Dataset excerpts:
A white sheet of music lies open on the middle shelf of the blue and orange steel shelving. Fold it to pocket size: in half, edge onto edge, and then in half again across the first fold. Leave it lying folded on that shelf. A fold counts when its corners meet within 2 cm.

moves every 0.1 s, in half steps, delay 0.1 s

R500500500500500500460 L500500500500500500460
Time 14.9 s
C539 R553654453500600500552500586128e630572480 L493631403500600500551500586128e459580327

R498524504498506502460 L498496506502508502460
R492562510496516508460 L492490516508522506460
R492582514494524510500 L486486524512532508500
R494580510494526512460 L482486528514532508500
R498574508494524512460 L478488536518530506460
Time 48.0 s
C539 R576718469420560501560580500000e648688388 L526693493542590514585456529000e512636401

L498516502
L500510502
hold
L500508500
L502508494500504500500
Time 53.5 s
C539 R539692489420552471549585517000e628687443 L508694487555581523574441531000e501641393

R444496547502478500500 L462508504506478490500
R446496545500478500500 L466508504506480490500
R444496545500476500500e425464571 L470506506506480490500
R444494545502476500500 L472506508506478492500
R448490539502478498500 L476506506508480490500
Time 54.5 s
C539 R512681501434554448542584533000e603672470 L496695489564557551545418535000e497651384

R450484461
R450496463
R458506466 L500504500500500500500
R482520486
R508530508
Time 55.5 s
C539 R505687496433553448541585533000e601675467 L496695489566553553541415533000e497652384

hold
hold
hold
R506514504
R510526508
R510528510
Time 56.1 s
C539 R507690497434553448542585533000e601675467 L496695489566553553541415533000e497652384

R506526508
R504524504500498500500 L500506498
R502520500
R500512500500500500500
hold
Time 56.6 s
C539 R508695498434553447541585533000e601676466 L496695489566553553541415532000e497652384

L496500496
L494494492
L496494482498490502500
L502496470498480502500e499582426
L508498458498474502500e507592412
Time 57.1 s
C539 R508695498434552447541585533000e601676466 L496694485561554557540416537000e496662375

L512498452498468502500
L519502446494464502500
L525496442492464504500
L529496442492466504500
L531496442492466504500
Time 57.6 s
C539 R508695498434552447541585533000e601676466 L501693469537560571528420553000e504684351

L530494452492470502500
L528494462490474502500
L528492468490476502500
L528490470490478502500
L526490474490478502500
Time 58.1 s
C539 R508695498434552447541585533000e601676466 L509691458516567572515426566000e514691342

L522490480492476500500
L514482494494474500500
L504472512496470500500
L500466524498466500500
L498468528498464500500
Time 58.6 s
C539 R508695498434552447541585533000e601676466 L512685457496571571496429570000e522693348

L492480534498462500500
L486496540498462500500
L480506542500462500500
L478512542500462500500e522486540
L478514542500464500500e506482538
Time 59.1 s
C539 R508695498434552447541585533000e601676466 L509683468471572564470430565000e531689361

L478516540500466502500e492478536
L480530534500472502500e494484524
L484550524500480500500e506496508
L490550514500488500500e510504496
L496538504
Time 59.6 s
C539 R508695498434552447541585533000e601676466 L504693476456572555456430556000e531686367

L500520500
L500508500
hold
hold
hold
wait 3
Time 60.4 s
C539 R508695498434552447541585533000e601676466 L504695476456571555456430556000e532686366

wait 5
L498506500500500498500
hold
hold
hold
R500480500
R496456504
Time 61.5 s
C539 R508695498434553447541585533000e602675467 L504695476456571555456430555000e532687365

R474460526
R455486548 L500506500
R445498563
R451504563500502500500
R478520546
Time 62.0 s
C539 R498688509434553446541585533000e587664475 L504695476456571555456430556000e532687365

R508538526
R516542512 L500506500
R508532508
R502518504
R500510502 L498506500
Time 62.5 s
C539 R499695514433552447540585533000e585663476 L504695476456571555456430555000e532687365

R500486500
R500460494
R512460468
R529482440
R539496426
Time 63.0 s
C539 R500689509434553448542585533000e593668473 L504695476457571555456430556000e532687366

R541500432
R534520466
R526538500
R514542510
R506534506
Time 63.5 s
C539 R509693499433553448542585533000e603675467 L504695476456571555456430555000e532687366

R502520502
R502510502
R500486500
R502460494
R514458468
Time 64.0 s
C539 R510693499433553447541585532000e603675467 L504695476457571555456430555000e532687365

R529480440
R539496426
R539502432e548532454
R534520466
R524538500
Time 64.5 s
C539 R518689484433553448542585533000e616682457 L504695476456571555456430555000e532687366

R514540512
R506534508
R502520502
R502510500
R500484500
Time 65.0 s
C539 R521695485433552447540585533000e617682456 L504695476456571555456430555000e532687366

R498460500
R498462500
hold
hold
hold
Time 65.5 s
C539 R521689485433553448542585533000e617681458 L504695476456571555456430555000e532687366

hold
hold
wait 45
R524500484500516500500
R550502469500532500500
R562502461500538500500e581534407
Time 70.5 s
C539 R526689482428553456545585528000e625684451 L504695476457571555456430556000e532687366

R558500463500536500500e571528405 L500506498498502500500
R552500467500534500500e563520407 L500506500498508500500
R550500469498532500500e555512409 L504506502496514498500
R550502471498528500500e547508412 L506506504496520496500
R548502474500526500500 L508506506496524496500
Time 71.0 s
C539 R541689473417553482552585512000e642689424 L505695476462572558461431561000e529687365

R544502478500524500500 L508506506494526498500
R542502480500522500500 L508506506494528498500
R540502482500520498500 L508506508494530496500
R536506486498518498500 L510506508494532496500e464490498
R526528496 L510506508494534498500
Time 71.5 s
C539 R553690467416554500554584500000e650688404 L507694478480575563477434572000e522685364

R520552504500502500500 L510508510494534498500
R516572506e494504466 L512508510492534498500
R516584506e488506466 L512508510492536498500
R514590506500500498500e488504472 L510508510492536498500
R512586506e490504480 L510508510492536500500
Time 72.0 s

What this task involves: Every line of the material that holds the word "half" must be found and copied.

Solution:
A white sheet of music lies open on the middle shelf of the blue and orange steel shelving. Fold it to pocket size: in half, edge onto edge, and then in half again across the first fold. Leave it lying folded on that shelf. A fold counts when its corners meet within 2 cm.
moves every 0.1 s, in half steps, delay 0.1 s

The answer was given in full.